Fan-Out — Middle Level¶
Table of Contents¶
- Introduction
- Generic Fan-Out, Fan-In
- Cancellation
- Errors with
errgroup - IO-Bound vs CPU-Bound Sizing
- Static vs Dynamic Pool Size
- Combining with Fan-In
- Backpressure and Saturation
- Real-World Examples
- Idiomatic Code
- Anti-Patterns
- Testing Strategy
- Performance Profile
- Tricky Cases
- Cheat Sheet
- Summary
Introduction¶
Junior level introduced fan-out as "N goroutines reading one channel". Middle level upgrades it: generics, context.Context, errgroup, and pool sizing rules. We focus on idiomatic production code that handles cancellation and errors cleanly, and we discuss how fan-out composes with fan-in.
The shape is unchanged: one input, N workers, one merged output. What changes is the discipline around it.
Generic Fan-Out, Fan-In¶
A reusable helper:
// Process applies `work` to each value in `in`, using `n` worker goroutines,
// and returns a channel of results. The output is closed when `in` is drained
// or `ctx` is cancelled.
func Process[T, R any](
ctx context.Context,
in <-chan T,
n int,
work func(context.Context, T) R,
) <-chan R {
out := make(chan R)
var wg sync.WaitGroup
wg.Add(n)
for i := 0; i < n; i++ {
go func() {
defer wg.Done()
for {
select {
case <-ctx.Done():
return
case v, ok := <-in:
if !ok {
return
}
r := work(ctx, v)
select {
case <-ctx.Done():
return
case out <- r:
}
}
}
}()
}
go func() {
wg.Wait()
close(out)
}()
return out
}
Two selects per iteration: - One around the receive so workers exit promptly on cancel. - One around the send so workers don't block forever if the consumer is gone.
This is the "two-select sandwich" — internalise it. Every cancellation-aware worker has this shape.
Cancellation¶
Without ctx the only way to stop a fan-out is to close its input. That works for clean shutdown but not for "abort early on first error". Ctx is the missing piece.

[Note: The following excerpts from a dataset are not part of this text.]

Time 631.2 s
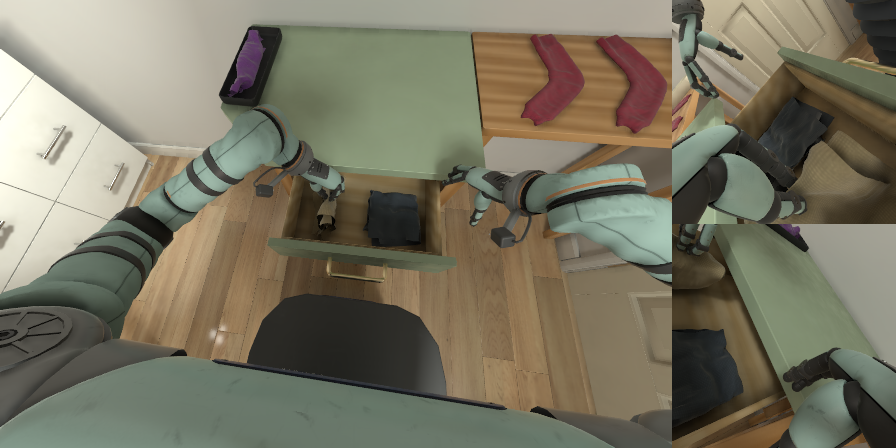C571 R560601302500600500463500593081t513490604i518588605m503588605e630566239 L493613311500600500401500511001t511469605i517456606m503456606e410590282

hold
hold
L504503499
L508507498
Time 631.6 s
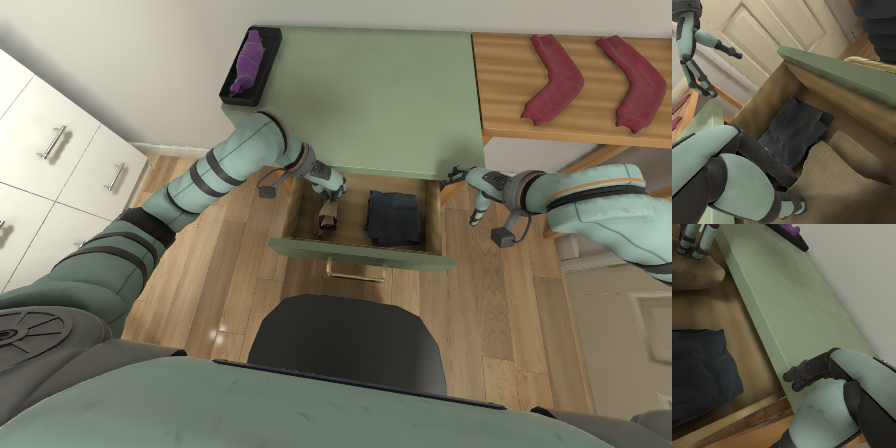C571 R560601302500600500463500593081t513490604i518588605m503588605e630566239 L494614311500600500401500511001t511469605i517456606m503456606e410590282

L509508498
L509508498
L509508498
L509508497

ctx, cancel := context.WithCancel(parent)
defer cancel()
out := Process(ctx, urls, 16, fetch)
for r := range out {
if r.Err != nil {
cancel() // tell every worker to stop
// we still need to drain `out` to avoid leaking workers blocked on send
for range out {}
return r.Err
}
}
Two important rules:
- Always call
cancel(). Even on success, defer it. - Drain after cancel. Workers may have a result in flight on
out <- r. Without drain, they block on send and leak.

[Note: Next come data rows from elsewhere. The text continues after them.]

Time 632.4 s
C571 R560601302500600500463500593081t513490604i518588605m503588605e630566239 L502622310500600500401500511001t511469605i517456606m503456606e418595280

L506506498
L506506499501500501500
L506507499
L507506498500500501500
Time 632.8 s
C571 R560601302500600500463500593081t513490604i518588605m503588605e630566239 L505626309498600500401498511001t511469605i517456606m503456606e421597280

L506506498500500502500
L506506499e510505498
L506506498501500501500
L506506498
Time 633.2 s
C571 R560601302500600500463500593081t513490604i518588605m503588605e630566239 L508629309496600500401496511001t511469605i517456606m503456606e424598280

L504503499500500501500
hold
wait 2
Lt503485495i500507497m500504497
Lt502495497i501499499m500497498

A cleaner version uses errgroup, which handles both rules automatically.
Errors with errgroup¶
golang.org/x/sync/errgroup is the standard tool for fan-out with first-error cancellation:
import "golang.org/x/sync/errgroup"
func FetchAll(ctx context.Context, urls []string, n int) ([]string, error) {
g, ctx := errgroup.WithContext(ctx)
in := make(chan string)
out := make(chan string)
// producer
g.Go(func() error {
defer close(in)
for _, u := range urls {
select {
case <-ctx.Done():
return ctx.Err()
case in <- u:
}
}
return nil
})
// workers
var wwg sync.WaitGroup
for i := 0; i < n; i++ {
wwg.Add(1)
g.Go(func() error {
defer wwg.Done()
for u := range in {
body, err := fetch(ctx, u)
if err != nil {
return err
}
select {
case <-ctx.Done():
return ctx.Err()
case out <- body:
}
}
return nil
})
}
// closer
go func() { wwg.Wait(); close(out) }()
var results []string
for r := range out {
results = append(results, r)
}
return results, g.Wait()
}
Notice: - errgroup.WithContext derives a ctx that is cancelled the moment any goroutine returns an error. - g.Go collects the first error and waits for all goroutines. - The closer goroutine is not registered with g.Go because it must run regardless of errors.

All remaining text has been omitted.